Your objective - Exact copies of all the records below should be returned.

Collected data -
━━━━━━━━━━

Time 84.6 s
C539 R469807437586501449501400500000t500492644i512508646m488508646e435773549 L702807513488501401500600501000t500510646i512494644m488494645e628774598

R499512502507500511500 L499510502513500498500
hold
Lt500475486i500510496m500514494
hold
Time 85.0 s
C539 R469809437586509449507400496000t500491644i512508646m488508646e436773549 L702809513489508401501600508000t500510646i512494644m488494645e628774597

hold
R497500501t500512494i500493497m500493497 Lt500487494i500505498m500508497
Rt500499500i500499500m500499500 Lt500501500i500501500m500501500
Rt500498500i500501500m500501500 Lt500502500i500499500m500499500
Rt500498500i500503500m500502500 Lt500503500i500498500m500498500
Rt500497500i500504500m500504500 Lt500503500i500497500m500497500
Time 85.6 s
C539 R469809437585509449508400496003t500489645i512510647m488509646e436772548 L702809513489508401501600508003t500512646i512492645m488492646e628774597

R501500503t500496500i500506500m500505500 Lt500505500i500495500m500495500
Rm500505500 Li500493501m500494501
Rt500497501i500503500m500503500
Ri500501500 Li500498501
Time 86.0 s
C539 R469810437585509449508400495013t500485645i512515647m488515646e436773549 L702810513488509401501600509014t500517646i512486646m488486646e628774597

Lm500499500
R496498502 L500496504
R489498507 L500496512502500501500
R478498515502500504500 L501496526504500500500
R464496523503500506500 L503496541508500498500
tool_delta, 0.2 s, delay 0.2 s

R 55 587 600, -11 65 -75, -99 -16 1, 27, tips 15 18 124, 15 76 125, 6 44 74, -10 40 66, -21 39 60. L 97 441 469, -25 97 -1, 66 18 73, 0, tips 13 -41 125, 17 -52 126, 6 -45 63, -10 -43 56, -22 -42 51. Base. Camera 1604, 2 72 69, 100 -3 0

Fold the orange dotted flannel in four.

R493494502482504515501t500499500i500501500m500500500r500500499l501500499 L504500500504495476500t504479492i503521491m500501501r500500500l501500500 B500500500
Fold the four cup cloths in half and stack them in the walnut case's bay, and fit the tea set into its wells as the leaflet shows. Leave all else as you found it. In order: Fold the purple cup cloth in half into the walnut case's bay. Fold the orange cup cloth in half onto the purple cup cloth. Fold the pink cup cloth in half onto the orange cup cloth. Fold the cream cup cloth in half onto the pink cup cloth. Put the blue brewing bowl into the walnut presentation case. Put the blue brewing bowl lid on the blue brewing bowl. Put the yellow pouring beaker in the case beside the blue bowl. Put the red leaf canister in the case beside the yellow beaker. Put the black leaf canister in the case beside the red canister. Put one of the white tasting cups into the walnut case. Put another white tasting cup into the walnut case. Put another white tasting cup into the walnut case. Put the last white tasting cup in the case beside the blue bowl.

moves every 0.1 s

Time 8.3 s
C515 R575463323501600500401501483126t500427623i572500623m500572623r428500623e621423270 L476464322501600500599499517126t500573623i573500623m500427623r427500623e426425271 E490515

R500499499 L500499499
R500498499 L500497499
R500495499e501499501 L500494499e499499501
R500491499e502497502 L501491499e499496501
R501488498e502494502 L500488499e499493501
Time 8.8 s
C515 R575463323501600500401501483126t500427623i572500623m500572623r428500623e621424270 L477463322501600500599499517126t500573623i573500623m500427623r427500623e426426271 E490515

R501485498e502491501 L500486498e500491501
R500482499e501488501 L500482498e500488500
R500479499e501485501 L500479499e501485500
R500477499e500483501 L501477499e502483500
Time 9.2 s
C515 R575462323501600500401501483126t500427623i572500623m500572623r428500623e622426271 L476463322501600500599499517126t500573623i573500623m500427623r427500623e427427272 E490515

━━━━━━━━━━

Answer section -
Time 84.6 s
C539 R469807437586501449501400500000t500492644i512508646m488508646e435773549 L702807513488501401500600501000t500510646i512494644m488494645e628774598

R499512502507500511500 L499510502513500498500
hold
Lt500475486i500510496m500514494
hold
Time 85.0 s
C539 R469809437586509449507400496000t500491644i512508646m488508646e436773549 L702809513489508401501600508000t500510646i512494644m488494645e628774597

hold
R497500501t500512494i500493497m500493497 Lt500487494i500505498m500508497
Rt500499500i500499500m500499500 Lt500501500i500501500m500501500
Rt500498500i500501500m500501500 Lt500502500i500499500m500499500
Rt500498500i500503500m500502500 Lt500503500i500498500m500498500
Rt500497500i500504500m500504500 Lt500503500i500497500m500497500
Time 85.6 s
C539 R469809437585509449508400496003t500489645i512510647m488509646e436772548 L702809513489508401501600508003t500512646i512492645m488492646e628774597

R501500503t500496500i500506500m500505500 Lt500505500i500495500m500495500
Rm500505500 Li500493501m500494501
Rt500497501i500503500m500503500
Ri500501500 Li500498501
Time 86.0 s
C539 R469810437585509449508400495013t500485645i512515647m488515646e436773549 L702810513488509401501600509014t500517646i512486646m488486646e628774597

Lm500499500
R496498502 L500496504
R489498507 L500496512502500501500
R478498515502500504500 L501496526504500500500
R464496523503500506500 L503496541508500498500
tool_delta, 0.2 s, delay 0.2 s

R 55 587 600, -11 65 -75, -99 -16 1, 27, tips 15 18 124, 15 76 125, 6 44 74, -10 40 66, -21 39 60. L 97 441 469, -25 97 -1, 66 18 73, 0, tips 13 -41 125, 17 -52 126, 6 -45 63, -10 -43 56, -22 -42 51. Base. Camera 1604, 2 72 69, 100 -3 0

Fold the orange dotted flannel in four.

R493494502482504515501t500499500i500501500m500500500r500500499l501500499 L504500500504495476500t504479492i503521491m500501501r500500500l501500500 B500500500
Fold the four cup cloths in half and stack them in the walnut case's bay, and fit the tea set into its wells as the leaflet shows. Leave all else as you found it. In order: Fold the purple cup cloth in half into the walnut case's bay. Fold the orange cup cloth in half onto the purple cup cloth. Fold the pink cup cloth in half onto the orange cup cloth. Fold the cream cup cloth in half onto the pink cup cloth. Put the blue brewing bowl into the walnut presentation case. Put the blue brewing bowl lid on the blue brewing bowl. Put the yellow pouring beaker in the case beside the blue bowl. Put the red leaf canister in the case beside the yellow beaker. Put the black leaf canister in the case beside the red canister. Put one of the white tasting cups into the walnut case. Put another white tasting cup into the walnut case. Put another white tasting cup into the walnut case. Put the last white tasting cup in the case beside the blue bowl.

moves every 0.1 s

Time 8.3 s
C515 R575463323501600500401501483126t500427623i572500623m500572623r428500623e621423270 L476464322501600500599499517126t500573623i573500623m500427623r427500623e426425271 E490515

R500499499 L500499499
R500498499 L500497499
R500495499e501499501 L500494499e499499501
R500491499e502497502 L501491499e499496501
R501488498e502494502 L500488499e499493501
Time 8.8 s
C515 R575463323501600500401501483126t500427623i572500623m500572623r428500623e621424270 L477463322501600500599499517126t500573623i573500623m500427623r427500623e426426271 E490515

R501485498e502491501 L500486498e500491501
R500482499e501488501 L500482498e500488500
R500479499e501485501 L500479499e501485500
R500477499e500483501 L501477499e502483500
Time 9.2 s
C515 R575462323501600500401501483126t500427623i572500623m500572623r428500623e622426271 L476463322501600500599499517126t500573623i573500623m500427623r427500623e427427272 E490515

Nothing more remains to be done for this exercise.